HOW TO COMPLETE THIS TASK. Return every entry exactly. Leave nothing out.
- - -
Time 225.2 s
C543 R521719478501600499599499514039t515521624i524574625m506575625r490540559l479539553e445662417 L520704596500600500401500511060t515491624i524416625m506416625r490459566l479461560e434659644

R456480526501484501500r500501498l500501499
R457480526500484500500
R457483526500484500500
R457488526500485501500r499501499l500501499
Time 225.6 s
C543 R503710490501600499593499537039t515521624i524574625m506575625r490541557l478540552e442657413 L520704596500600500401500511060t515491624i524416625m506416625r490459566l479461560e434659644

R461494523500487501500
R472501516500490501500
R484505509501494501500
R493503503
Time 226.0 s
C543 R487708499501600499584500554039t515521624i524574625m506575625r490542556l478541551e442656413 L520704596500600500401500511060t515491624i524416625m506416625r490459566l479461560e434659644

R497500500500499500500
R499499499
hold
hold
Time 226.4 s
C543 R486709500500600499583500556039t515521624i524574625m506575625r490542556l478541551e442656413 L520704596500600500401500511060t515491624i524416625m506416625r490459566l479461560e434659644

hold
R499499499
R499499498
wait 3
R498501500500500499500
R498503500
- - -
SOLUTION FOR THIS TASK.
Time 225.2 s
C543 R521719478501600499599499514039t515521624i524574625m506575625r490540559l479539553e445662417 L520704596500600500401500511060t515491624i524416625m506416625r490459566l479461560e434659644

R456480526501484501500r500501498l500501499
R457480526500484500500
R457483526500484500500
R457488526500485501500r499501499l500501499
Time 225.6 s
C543 R503710490501600499593499537039t515521624i524574625m506575625r490541557l478540552e442657413 L520704596500600500401500511060t515491624i524416625m506416625r490459566l479461560e434659644

R461494523500487501500
R472501516500490501500
R484505509501494501500
R493503503
Time 226.0 s
C543 R487708499501600499584500554039t515521624i524574625m506575625r490542556l478541551e442656413 L520704596500600500401500511060t515491624i524416625m506416625r490459566l479461560e434659644

R497500500500499500500
R499499499
hold
hold
Time 226.4 s
C543 R486709500500600499583500556039t515521624i524574625m506575625r490542556l478541551e442656413 L520704596500600500401500511060t515491624i524416625m506416625r490459566l479461560e434659644

hold
R499499499
R499499498
wait 3
R498501500500500499500
R498503500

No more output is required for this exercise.